Antidote/Prophylactic Treatment:
* Vitamin K1: Initiate prophylactic Vitamin K1 therapy immediately. Brodifacoum's effects are delayed (2-5 days for clinical signs), but we don't wait for signs to develop with a known, potentially toxic ingestion.
* Dose: 2.5-5 mg/kg/day PO divided BID.
* Administration: Administer with a fatty meal to enhance absorption.
* Duration: Given brodifacoum's long half-life, this treatment will likely be for a minimum of 30 days.
Monitoring Plan:
* Baseline Coagulation Profile: Obtain a baseline PT, PTT, and platelet count now. While these will be normal at 2 hours post-ingestion, they serve as a reference.
* Clinical Signs: Educate the owner to monitor for any signs of bleeding, which typically manifest 2-5 days post-ingestion. These include lethargy, weakness, bruising (ecchymoses, petechiae), epistaxis, hematuria, melena, gingival bleeding, or lameness due to hematoma formation.
Post-Treatment Coagulation Recheck: The MOST critical monitoring point is 48-72 hours after the completion* of the 30-day (or longer) Vitamin K1 course. At this point, a PT should be rechecked. If the PT is still prolonged, Vitamin K1 should be reinstituted for another 7-14 days, and the PT rechecked again after that period. This ensures the toxin has been fully metabolized and clotting factors can be produced without exogenous Vitamin K.
Owner Education:
* Compliance: Stress the absolute necessity of completing the entire Vitamin K1 course, even if the dog appears normal. Stopping early is a common and dangerous mistake.
* Confinement: Advise strict confinement to minimize trauma that could exacerbate bleeding if coagulopathy develops.
* Prevention: Discuss securing all rodenticide products.
Even without knowing the exact quantity, the potential for significant toxicity with brodifacoum warrants this aggressive, proactive approach. The delayed onset of clinical signs means we cannot wait to see symptoms develop.
Here's the immediate plan:
* Emesis: Given the 2-hour ingestion window, inducing emesis is the priority. Use apomorphine: 0.03 mg/kg IV or via conjunctival tablet. Monitor for successful vomiting and ensure all vomitus is collected and inspected for bait.
* Activated Charcoal: Following successful emesis, administer activated charcoal to adsorb any remaining toxin in the GI tract. Dose: 1-2 g/kg PO. For the first dose, it can be given with sorbitol.
* Vitamin K1: Initiate prophylactic Vitamin K1 therapy immediately. Brodifacoum's effects are delayed (2-5 days for clinical signs), but we don't wait for signs to develop with a known, potentially toxic ingestion.
* Dose: 2.5-5 mg/kg/day PO divided BID.
* Administration: Administer with a fatty meal to enhance absorption.
* Duration: Given brodifacoum's long half-life, this treatment will likely be for a minimum of 30 days.
* Baseline Coagulation Profile: Obtain a baseline PT, PTT, and platelet count now. While these will be normal at 2 hours post-ingestion, they serve as a reference.
* Clinical Signs: Educate the owner to monitor for any signs of bleeding, which typically manifest 2-5 days post-ingestion. These include lethargy, weakness, bruising (ecchymoses, petechiae), epistaxis, hematuria, melena, gingival bleeding, or lameness due to hematoma formation.
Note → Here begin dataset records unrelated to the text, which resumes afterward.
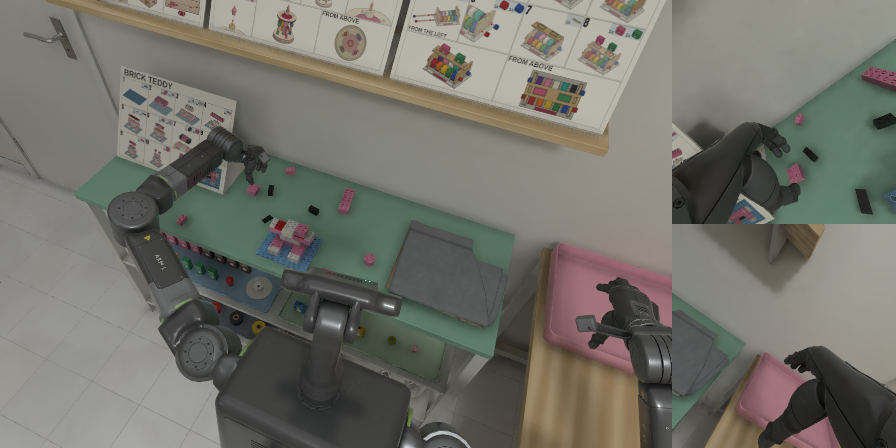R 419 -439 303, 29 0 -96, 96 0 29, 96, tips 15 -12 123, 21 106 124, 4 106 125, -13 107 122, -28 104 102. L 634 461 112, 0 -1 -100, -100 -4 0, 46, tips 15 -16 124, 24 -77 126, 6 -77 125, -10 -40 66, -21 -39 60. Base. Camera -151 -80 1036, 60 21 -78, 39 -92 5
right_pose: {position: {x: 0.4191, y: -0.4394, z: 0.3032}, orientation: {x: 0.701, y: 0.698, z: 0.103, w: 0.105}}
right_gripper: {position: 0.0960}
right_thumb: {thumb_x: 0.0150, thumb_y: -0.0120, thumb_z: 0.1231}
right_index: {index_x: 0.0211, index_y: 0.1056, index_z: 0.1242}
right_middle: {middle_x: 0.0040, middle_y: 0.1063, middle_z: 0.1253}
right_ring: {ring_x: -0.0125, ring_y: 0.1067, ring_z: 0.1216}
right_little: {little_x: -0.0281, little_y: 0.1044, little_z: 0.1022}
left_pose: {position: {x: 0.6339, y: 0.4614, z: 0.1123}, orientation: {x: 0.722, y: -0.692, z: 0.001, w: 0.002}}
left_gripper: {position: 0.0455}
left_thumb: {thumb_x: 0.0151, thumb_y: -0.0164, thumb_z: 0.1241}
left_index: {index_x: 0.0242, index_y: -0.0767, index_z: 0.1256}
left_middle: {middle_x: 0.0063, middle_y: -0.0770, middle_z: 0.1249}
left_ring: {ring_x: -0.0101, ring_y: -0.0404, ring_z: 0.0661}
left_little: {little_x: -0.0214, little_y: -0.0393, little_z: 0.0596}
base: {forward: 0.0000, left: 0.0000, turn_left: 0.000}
Post-Treatment Coagulation Recheck: The MOST critical monitoring point is 48-72 hours after the completion* of the 30-day (or longer) Vitamin K1 course. At this point, a PT should be rechecked. If the PT is still prolonged, Vitamin K1 should be reinstituted for another 7-14 days, and the PT rechecked again after that period. This ensures the toxin has been fully metabolized and clotting factors can be produced without exogenous Vitamin K.
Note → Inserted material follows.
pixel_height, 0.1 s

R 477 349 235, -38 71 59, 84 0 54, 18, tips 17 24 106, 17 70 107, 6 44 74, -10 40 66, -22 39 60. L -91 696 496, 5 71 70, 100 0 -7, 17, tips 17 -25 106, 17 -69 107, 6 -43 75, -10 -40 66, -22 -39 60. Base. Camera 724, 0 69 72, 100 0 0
* Compliance: Stress the absolute necessity of completing the entire Vitamin K1 course, even if the dog appears normal. Stopping early is a common and dangerous mistake.
* Confinement: Advise strict confinement to minimize trauma that could exacerbate bleeding if coagulopathy develops.
* Prevention: Discuss securing all rodenticide products.
Even without knowing the exact quantity, the potential for significant toxicity with brodifacoum warrants this aggressive, proactive approach. The delayed onset of clinical signs means we cannot wait to see symptoms develop.